From that time until his death in 2007, Mailer’s career both as observer and actor—manifested in the 40 or so books he would write—gave us, in the words of Warner Berthoff, “a uniquely substantial record of what it had meant to be alive” in that long era.
Although Mailer has been capably biographed before and was the subject of a large oral history by Peter Manso, J. Michael Lennon’s 960-page account of him won’t be improved upon. Not satisfied with producing this herculean biography, Lennon has followed it with a comparably thick selection of Mailer’s letters. Lennon knew Mailer for decades, talked extensively with him, and recorded what he heard. Unlike many biographers, Lennon feels the need to say something in judgment, however brief, of every one of Mailer’s books. To do this, while keeping the “life” narrative moving along, is a feat he performs with care and without pomposity.
Lennon is especially attentive to Mailer’s undergraduate life, where he compiled a lopsided academic record, with a major in engineering sciences and six courses in creative writing. As a sophomore, he read D. H. Lawrence’s Lady Chatterley’s Lover and what works of Henry Miller he could lay his hands on; both Lawrence and Miller would be central figures for the writer Mailer became. He wrote stories, published a novella (A Calculus at Heaven), and wrote a long unpublished one, A Transit to Narcissus, about a “lunatic asylum” in Mattapan, where he briefly worked. In an often-quoted anecdote, we find him, a few days after Pearl Harbor, debating with himself whether the war novel he was to write would be best set in Europe or the Pacific. Deciding that he didn’t know enough European history, he chose a scene that few knew much about: the Philippine terrain of The Naked and the Dead.
Some of Lennon’s most fascinating pages are about Mailer’s service as an infantryman in the war and, after the war’s end, as a cook in Japan. Lennon points out how the urban Mailer, child of Brooklyn and Harvard, nevertheless wrote, in more than one of his books, landscape descriptions that “crackle and pulse with energy,” ranking with the best of postwar American writers. Diana Trilling, one of Mailer’s earliest supportive critics, noted that the most dramatic moments in The Naked and the Dead “are precipitated by intensities in nature.”

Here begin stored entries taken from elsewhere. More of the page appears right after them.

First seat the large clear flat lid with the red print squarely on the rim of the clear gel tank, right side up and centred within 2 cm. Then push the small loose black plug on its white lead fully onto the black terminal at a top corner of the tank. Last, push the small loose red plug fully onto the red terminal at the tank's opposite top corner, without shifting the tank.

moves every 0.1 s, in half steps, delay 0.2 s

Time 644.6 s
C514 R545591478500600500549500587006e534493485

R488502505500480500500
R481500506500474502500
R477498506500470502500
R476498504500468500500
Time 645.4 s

Such intensities, however, were absent from the two novels that followed his bestseller. In the mid-1950s, Mailer, stung by the failure of his second novel, Barbary Shore (1951), and the mixed reception of his third, The Deer Park (1955), dreamed up the first of his impossible projects, that of writing eight interlocking novels that would explore topics such as pleasure, crime, communism, and homosexuality, ending with mysticism. The sequence would emanate from the mind of a character, Sam Slovoda, the protagonist of Mailer’s lively story “The Man Who Studied Yoga.”

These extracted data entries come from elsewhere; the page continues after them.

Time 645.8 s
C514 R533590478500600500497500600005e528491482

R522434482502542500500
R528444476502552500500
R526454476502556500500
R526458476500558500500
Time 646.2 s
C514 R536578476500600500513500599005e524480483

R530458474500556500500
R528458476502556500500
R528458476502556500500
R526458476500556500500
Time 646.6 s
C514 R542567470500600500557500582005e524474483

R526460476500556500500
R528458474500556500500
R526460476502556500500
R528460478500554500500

What eventually ensued was not a novel at all but the first and best of Mailer’s miscellaneous books of nonfiction, Advertisements for Myself (1959), a work that more or less coincided with his stabbing of his second wife, Adele Morales. In her own book about the event, Morales testifies that Mailer said to her, as she was being wheeled into the operating room, “I love you and I had to save you from cancer”—which is perhaps enough, and too much, to prove the madness that he succumbed to. His public explanation, scarcely a better one, was that “a decade’s anger” was responsible.
It was about this time that I began to read Norman Mailer with excitement, his dreadful off-the-page behavior notwithstanding. The polemics of Advertisements, conducted (in Lennon’s words) in an “obscene, prickly, but conversational” tone, enlivened his no-holds-barred reviewing of contemporary fictionists, as it did the braggadocio, heavily tinged with comedy, of his story “The Time of Her Time.” As a mild-mannered English professor who spent his own time admiring, among others, the words of Henry James and Robert Frost, I found this impossible person more than good company.

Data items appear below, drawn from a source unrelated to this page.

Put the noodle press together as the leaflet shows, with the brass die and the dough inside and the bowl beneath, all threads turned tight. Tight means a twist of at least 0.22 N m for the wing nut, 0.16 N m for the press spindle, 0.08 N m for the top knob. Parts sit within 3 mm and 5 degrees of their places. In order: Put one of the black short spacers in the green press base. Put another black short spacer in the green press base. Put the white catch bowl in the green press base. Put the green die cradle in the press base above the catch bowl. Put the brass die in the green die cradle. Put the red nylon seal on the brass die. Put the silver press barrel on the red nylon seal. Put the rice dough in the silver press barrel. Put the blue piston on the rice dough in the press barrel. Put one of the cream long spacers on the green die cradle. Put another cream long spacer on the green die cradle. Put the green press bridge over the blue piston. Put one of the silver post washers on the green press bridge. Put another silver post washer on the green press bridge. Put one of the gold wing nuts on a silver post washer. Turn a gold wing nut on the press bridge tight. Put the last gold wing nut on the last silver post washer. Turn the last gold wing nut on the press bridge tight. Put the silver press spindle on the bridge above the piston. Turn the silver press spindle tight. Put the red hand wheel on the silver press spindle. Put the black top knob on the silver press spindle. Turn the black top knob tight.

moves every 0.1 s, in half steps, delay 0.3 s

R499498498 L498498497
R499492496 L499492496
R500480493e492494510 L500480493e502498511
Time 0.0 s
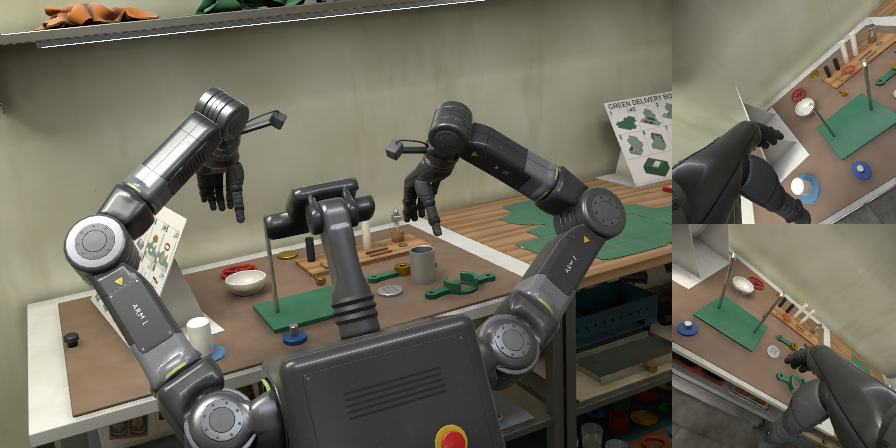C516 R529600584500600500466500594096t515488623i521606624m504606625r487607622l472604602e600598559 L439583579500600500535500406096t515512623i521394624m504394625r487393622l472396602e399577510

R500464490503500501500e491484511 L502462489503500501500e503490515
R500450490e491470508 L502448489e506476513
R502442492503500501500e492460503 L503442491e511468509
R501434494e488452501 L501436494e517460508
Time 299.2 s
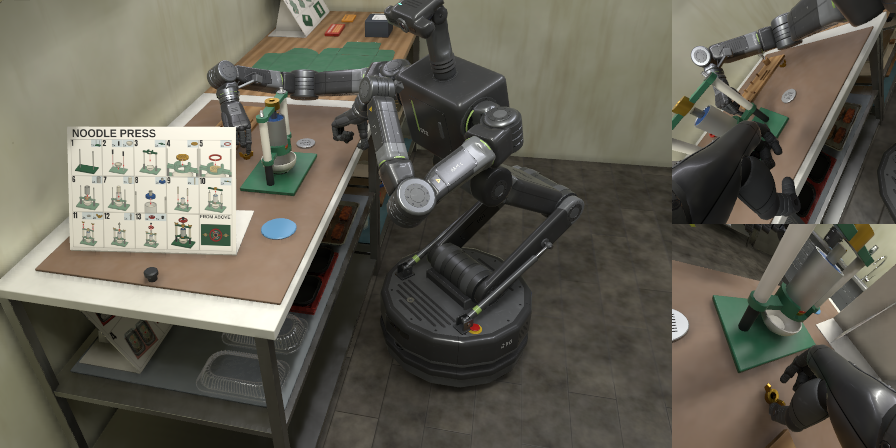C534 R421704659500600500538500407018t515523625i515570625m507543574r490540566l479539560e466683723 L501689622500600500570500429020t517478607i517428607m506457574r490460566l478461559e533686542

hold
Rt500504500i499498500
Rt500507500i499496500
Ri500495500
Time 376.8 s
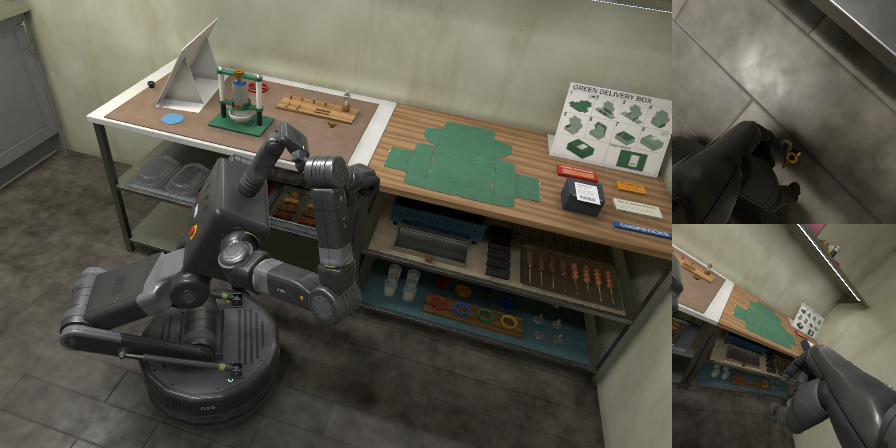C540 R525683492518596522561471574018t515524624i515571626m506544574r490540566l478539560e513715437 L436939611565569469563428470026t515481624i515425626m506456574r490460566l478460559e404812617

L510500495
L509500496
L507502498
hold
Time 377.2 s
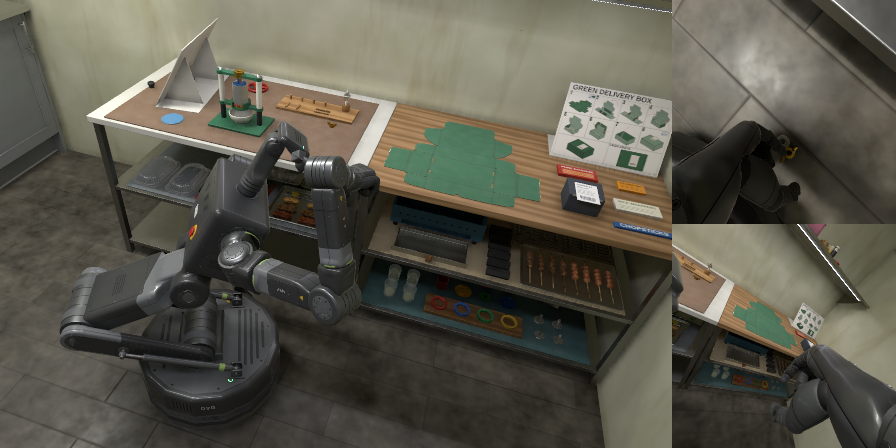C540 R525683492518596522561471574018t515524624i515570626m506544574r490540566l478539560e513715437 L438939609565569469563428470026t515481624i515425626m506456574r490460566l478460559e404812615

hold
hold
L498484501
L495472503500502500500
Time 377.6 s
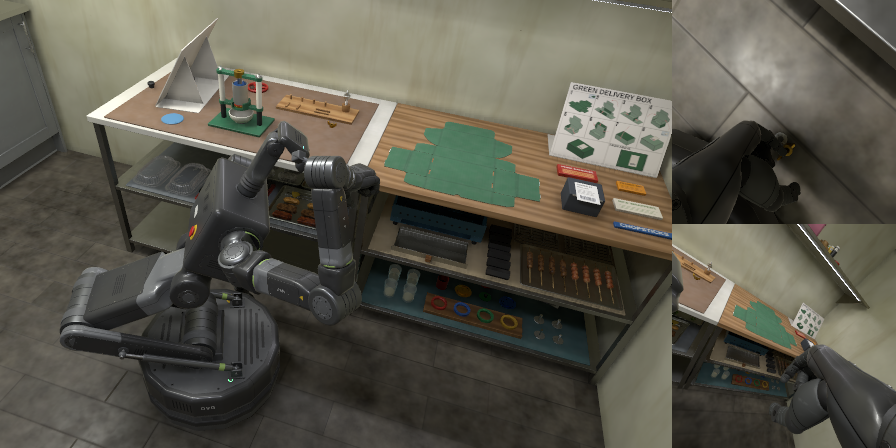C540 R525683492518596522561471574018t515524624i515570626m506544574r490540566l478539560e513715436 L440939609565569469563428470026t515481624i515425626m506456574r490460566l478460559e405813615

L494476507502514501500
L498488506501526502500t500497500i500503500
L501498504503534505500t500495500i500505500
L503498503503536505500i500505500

I followed Mailer avidly through the 1960s, what may be called his great decade: through the collections of prose that succeeded Advertisements (The Presidential Papers, 1963; Cannibals and Christians, 1966); the surprisingly assaultive, not exactly well-made novels (An American Dream, 1965; Why Are We in Vietnam? 1967); and his memorable accounts of the political conventions of 1968 (Miami and the Siege of Chicago). His burgeoning confidence that he could take on any subject produced a book about the moon landing (Of a Fire on the Moon, 1970) and one about women’s liberation (The Prisoner of Sex, 1971). The insistently combative figure who graced these books was well-described by Richard Poirier in his still-important critical study of 1972:
He is quite unable to imagine anything except in oppositions, unable even to imagine one side of the opposition without proposing that it has yet another opposition within itself.The metaphor of war, which Poirier explores as a key item in Mailer’s work, was perfectly in tune with the announcement Mailer had made in Advertisements that he was “imprisoned with a perception which will settle for nothing less than making a revolution in the consciousness of our time.” Heady stuff, especially for one, like myself, not at all inclined toward revolution of any sort.